In short, this boils down to the lawful political initiative that a public authority effectively not just “respects” the identity of the organisation with respects to general principles of our ‘living’ but to effectively encourage and assist these organisations in executing their contribution to society.
Malta, like other EU countries including Ireland, Germany and Italy, could be considered to have what Samuel Moyn (2015) refers to as a form of “religious constitutionalism”. The establishment of a constitutional court empowered to strike down legislation taken to be inconsistent with such principles, effectively encapsulates the democratic exercise of political power within a set of religious parameters, guaranteed and enforced by an institution of the state itself.
Malta’s Constitution, that provides for a Constitutional Court, establishes the Roman Catholic faith as the country’s religion.
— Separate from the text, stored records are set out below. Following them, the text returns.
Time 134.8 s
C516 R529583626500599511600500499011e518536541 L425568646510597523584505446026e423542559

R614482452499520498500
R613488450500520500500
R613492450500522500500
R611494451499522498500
The authorities of this church have the duty and the right to teach which principles are right and which are wrong. (Art. 2)
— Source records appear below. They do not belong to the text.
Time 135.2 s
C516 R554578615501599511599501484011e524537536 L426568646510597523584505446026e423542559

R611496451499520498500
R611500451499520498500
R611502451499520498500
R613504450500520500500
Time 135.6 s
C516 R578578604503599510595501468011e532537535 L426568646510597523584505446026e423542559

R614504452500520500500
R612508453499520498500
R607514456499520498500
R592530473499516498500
Emphasis is placed on the words “duty” and “right” of the church to teach its “principles”. “Principles” in its wide context stands for belief that influences behaviour resulting from, but not limited to, morals, ethics, standards, probity, conscience as enshrined in the Christian faith and the Catholic Church ethos.
Christian inspired democracy is the raison d’être of today’s European Union and its structured institutions and treaties. It is relevant to point out that after the second world war, Western European countries were determined to create a political system where democracy is not understood in terms of a notion of popular sovereignty, but rather in terms of a countervailing conception of popular autonomy. These concepts have prevailed for decades and have been reconfirmed in the Union’s most recent Treaties.
Malta has endorsed and agreed to these Treaties upon its membership to the European Union. The party in government that believes blindly in majority rule is expected to adhere and to execute the governance of these islands and its people in accordance with EU Treaties and with the EU belief in the churches and religious contribution to society.
Any attempts by government to pass legislation along secular notions, even if in good faith, need be challenged forthwith.